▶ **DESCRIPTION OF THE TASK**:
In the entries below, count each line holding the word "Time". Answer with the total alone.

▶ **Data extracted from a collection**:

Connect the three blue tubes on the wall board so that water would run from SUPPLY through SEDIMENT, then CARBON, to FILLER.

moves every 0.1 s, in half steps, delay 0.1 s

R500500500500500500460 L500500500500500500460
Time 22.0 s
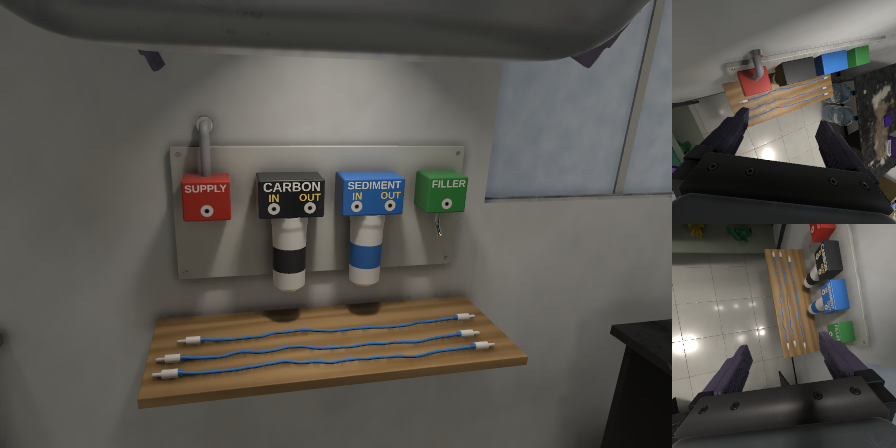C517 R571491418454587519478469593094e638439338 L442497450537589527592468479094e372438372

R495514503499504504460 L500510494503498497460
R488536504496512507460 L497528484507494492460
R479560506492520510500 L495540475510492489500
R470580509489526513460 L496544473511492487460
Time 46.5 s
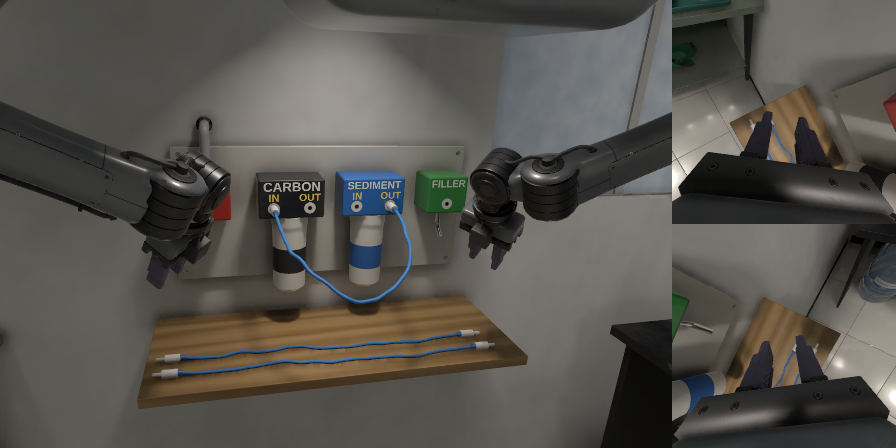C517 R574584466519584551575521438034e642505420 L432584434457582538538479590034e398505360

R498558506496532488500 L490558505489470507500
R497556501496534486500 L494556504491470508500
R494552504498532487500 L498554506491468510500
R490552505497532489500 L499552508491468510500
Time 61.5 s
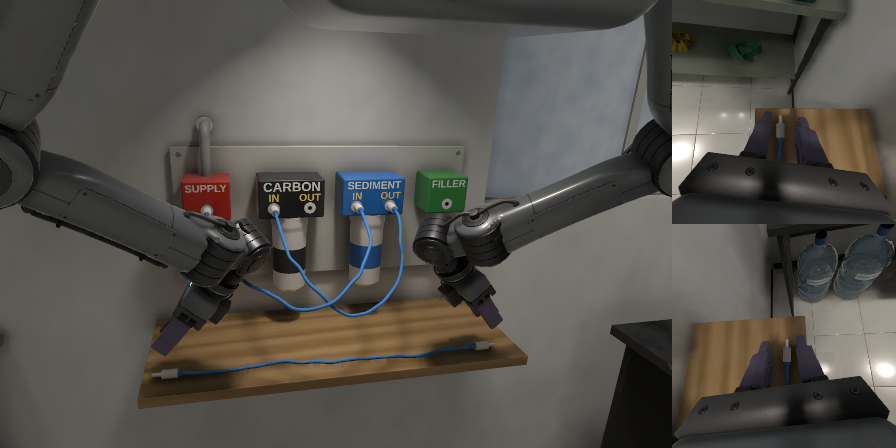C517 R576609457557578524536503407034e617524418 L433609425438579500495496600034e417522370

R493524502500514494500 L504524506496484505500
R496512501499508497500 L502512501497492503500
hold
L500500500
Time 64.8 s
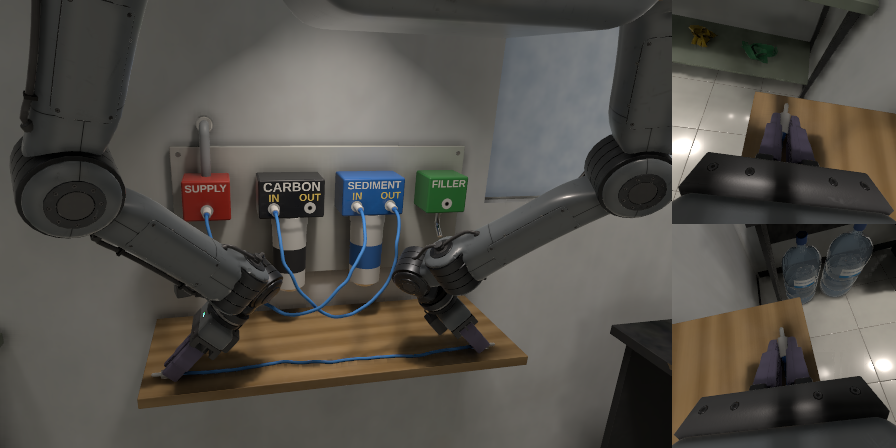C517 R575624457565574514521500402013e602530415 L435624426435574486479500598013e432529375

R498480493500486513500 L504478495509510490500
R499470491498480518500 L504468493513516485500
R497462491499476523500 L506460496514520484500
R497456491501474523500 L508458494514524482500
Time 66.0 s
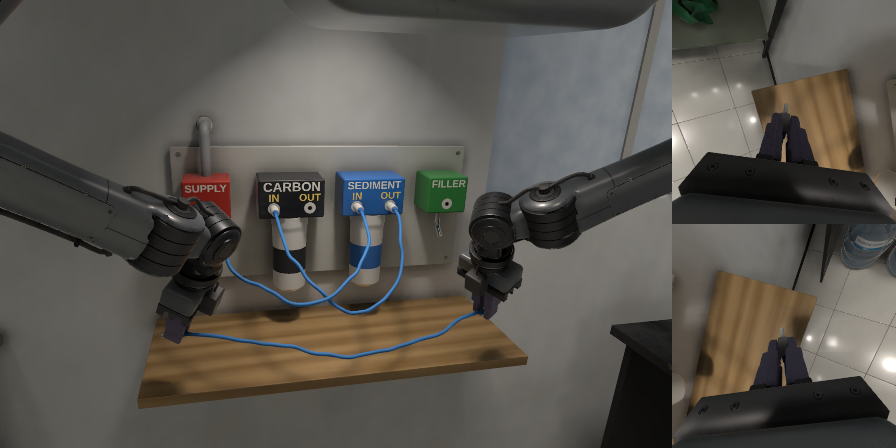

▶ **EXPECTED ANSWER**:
5